Perusing the list of the most subsidized food outlets in America is to see nothing but the dominant chain restaurants: Dine Brands Global, which owns Applebee’s and IHOP; McDonald’s; Darden Restaurants, which owns Olive Garden and Longhorn Steakhouse, among others; Wendy’s; and Starbucks. Chick-fil-a, compared to the millions of dollars those other chains have received, has benefitted from an almost-reasonable sounding $424.5 thousand, before the recent $1 million infusion from North Carolina.

Those may not sound like huge amounts compared to the hundreds of millions, or even billions, that giants like Amazon and Boeing receive from taxpayers.

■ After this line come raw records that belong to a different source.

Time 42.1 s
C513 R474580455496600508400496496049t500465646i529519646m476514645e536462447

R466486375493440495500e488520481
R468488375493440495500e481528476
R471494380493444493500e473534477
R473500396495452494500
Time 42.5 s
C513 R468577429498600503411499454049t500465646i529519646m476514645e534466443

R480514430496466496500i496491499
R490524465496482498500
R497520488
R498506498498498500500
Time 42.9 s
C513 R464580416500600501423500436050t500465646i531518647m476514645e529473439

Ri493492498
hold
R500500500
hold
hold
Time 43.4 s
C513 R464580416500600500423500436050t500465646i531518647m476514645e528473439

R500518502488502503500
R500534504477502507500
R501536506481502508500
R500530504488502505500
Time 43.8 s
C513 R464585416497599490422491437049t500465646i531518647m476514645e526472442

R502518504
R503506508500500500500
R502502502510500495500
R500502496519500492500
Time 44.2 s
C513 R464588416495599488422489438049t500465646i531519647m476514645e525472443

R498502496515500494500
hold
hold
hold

But each of those dollars helped large companies gain an advantage over a small, local restauranteur.

It’s the same in retail: Big box stores like Home Depot, Lowe’s, and Bass Pro Shops receive massive subsidies, while a local hardware or sporting goods store does not. So of course communities get more of the former, while the latter disappear.

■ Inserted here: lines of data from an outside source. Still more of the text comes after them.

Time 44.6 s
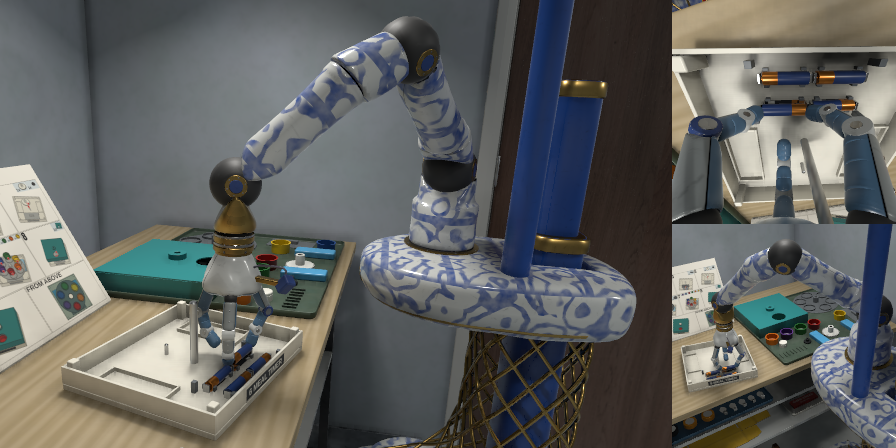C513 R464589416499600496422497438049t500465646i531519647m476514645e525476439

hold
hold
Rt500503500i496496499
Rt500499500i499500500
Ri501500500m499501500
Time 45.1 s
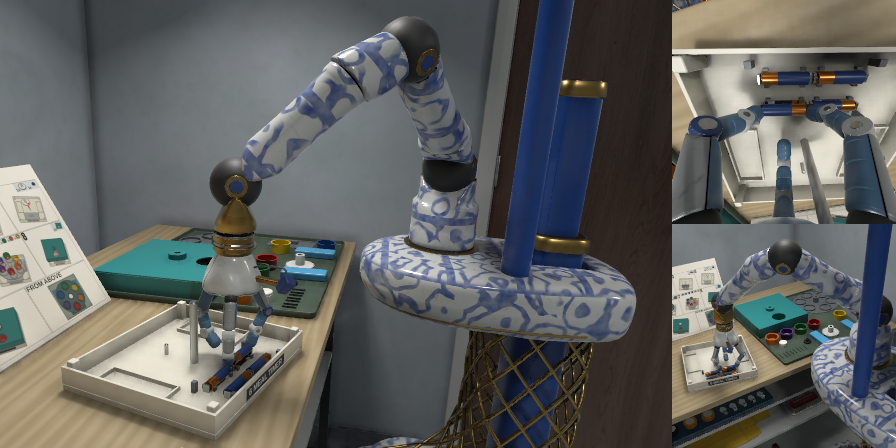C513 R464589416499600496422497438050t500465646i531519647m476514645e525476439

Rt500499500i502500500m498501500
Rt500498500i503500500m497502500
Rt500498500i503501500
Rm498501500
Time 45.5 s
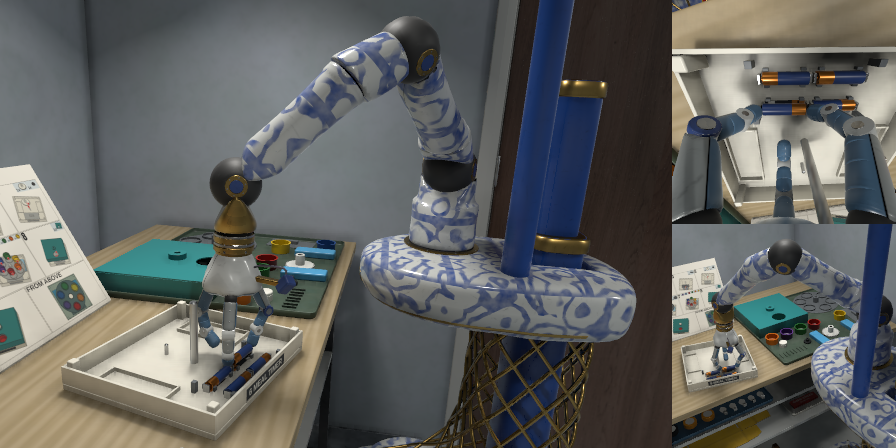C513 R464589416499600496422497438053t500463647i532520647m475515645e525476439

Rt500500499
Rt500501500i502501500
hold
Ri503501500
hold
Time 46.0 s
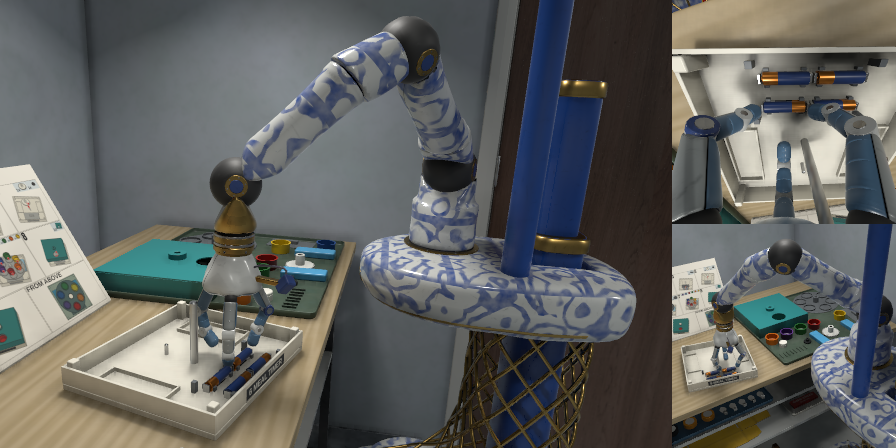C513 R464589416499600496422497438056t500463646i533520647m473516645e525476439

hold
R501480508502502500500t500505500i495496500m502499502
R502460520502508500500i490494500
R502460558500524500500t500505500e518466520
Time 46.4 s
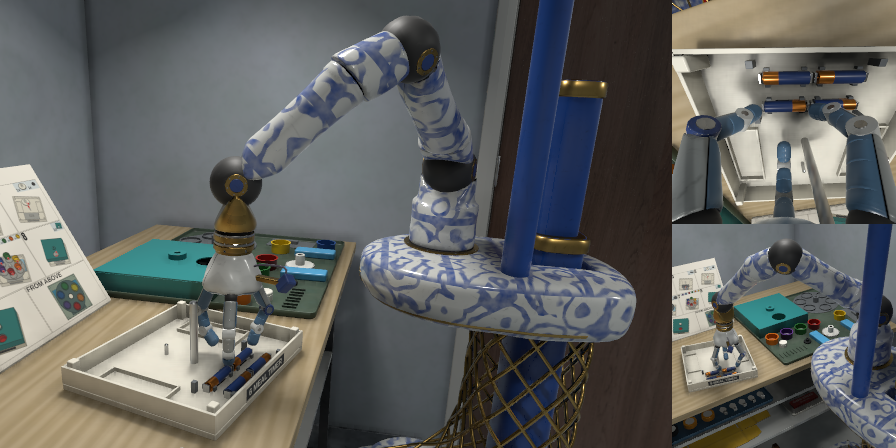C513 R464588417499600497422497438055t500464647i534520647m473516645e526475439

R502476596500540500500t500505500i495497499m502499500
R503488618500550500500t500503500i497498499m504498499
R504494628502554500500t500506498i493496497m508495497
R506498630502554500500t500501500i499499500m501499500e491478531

Now, you may be thinking, “Pat, aren’t many of these restaurants based on the franchise model, so aren’t they technically small businesses too?” And that’s a valid point! Many chain restaurants, such as McDonald’s or Chick-fil-a, are operated by franchisees, who are nominally independent owners who pay their parent company licensing fees in order to use its brand. Franchising is hailed as a way for aspiring small business owners to open a shop without taking on the risk of having to build brand recognition.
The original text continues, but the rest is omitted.